Walther M, Simons P, Nass K, Röser A
Zentrum für Fuß- und Sprunggelenkchirurgie, Schön-Klinik München-Harlaching, Harlachingerstr. 51, 81547, München, Deutschland.
Oper Orthop Traumatol. 2011 Feb;23(1):52-9. doi: 10.1007/s00064-010-0006-6.
Treatment of hallux valgus in patients with a pathology of the first metatarsocuneiform (MC) joint by a fusion of the first MC fixed by a plantar plate. The plantar plate has biomechanical advantages and has good soft tissue coverage by the M. abductor hallucis.

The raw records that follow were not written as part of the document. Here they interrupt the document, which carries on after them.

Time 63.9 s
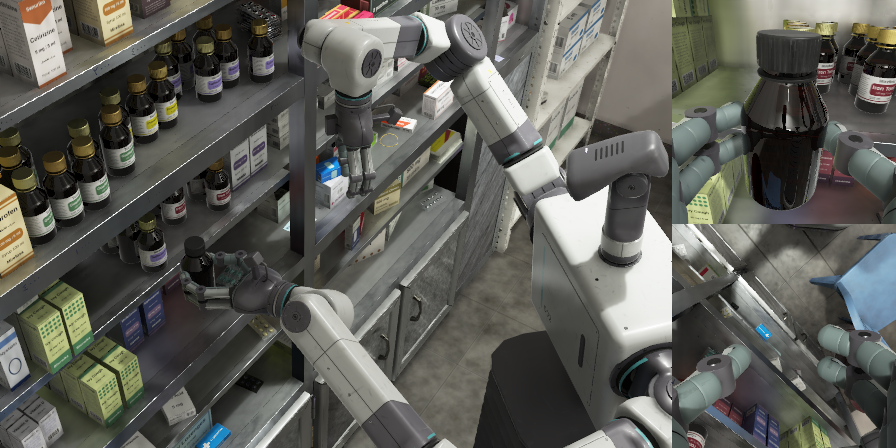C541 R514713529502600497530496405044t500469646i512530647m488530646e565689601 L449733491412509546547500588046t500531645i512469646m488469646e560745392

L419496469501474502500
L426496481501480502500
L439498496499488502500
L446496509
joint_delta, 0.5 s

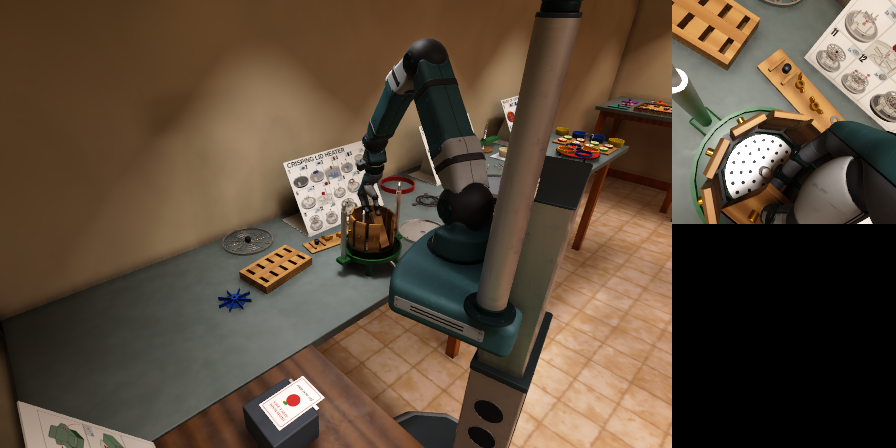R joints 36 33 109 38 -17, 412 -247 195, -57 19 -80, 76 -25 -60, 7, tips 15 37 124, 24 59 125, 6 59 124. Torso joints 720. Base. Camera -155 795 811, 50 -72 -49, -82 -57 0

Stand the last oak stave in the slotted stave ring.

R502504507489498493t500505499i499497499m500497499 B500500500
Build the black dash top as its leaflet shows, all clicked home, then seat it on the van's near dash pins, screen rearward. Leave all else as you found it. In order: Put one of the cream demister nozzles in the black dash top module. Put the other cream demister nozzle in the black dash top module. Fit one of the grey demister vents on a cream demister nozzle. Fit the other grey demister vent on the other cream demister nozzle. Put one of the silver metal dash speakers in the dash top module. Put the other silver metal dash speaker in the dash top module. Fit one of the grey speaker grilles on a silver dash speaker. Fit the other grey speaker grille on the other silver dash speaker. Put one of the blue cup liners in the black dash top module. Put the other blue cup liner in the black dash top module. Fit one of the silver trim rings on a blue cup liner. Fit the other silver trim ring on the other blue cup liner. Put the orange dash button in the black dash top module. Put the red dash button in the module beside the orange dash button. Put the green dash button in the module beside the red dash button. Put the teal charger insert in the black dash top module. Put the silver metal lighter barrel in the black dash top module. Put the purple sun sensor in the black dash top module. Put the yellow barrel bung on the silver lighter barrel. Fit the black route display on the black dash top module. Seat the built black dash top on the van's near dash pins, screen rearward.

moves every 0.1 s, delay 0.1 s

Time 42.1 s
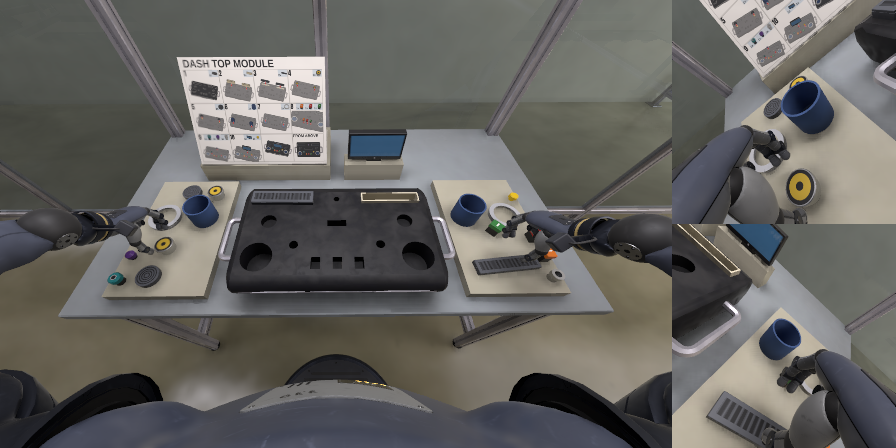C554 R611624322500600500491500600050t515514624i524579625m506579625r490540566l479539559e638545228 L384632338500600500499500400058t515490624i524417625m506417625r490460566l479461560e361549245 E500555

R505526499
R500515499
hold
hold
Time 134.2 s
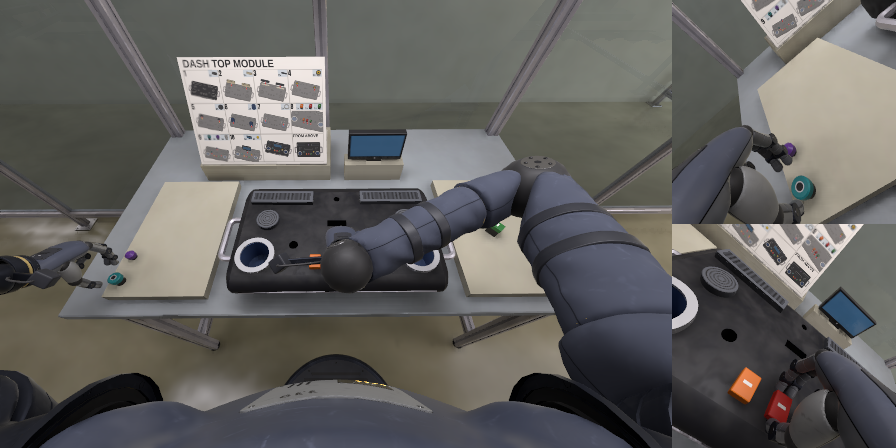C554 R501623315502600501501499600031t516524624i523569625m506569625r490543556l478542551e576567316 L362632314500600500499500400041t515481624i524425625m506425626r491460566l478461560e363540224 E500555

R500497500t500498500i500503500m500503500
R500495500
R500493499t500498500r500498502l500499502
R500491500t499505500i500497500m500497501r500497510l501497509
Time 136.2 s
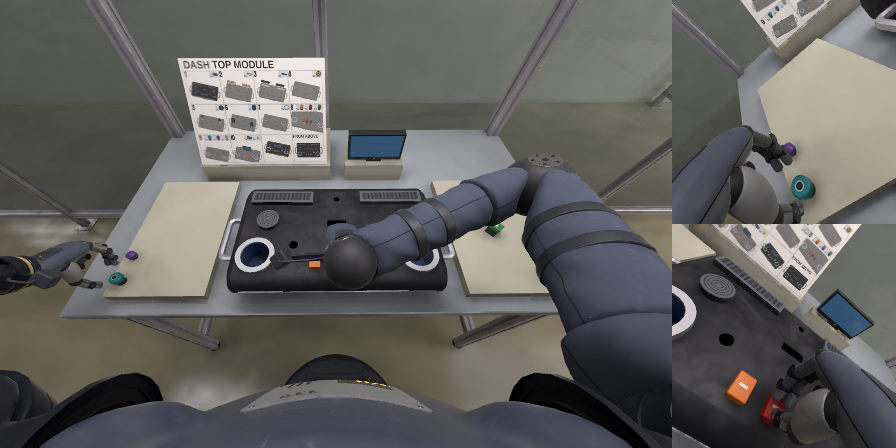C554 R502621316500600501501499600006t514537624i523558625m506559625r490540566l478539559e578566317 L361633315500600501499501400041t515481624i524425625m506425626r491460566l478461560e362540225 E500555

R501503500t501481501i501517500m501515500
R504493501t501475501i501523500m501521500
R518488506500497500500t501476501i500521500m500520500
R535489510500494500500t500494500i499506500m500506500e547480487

Instability or degenerative arthritis of the first MC joint in patients with hallux valgus.
Short first metatarsal.
Bone-saving resection of the first MC joint. Arthrodesis using a compression screw and a plantar interlocking plate. Distal soft tissue procedure and resection of the exostosis.
For 6 weeks, a long sole, post-operative shoe with weight bearing as pain allows. Mobilization of the first metatarsophalangeal joint when the wound healing is assured. Full weight bearing after 6-8 weeks in a normal shoe, when the bone healing is completed on the x-rays. No sports with high demands on the foot for 12 weeks. Orthotics only in cases with persisted pain or associated pathology.
In a case control study including 72 patients, a significantly lower rate of nonunion and soft tissue problems, compared to dorsal or medial plate positioning, was observed.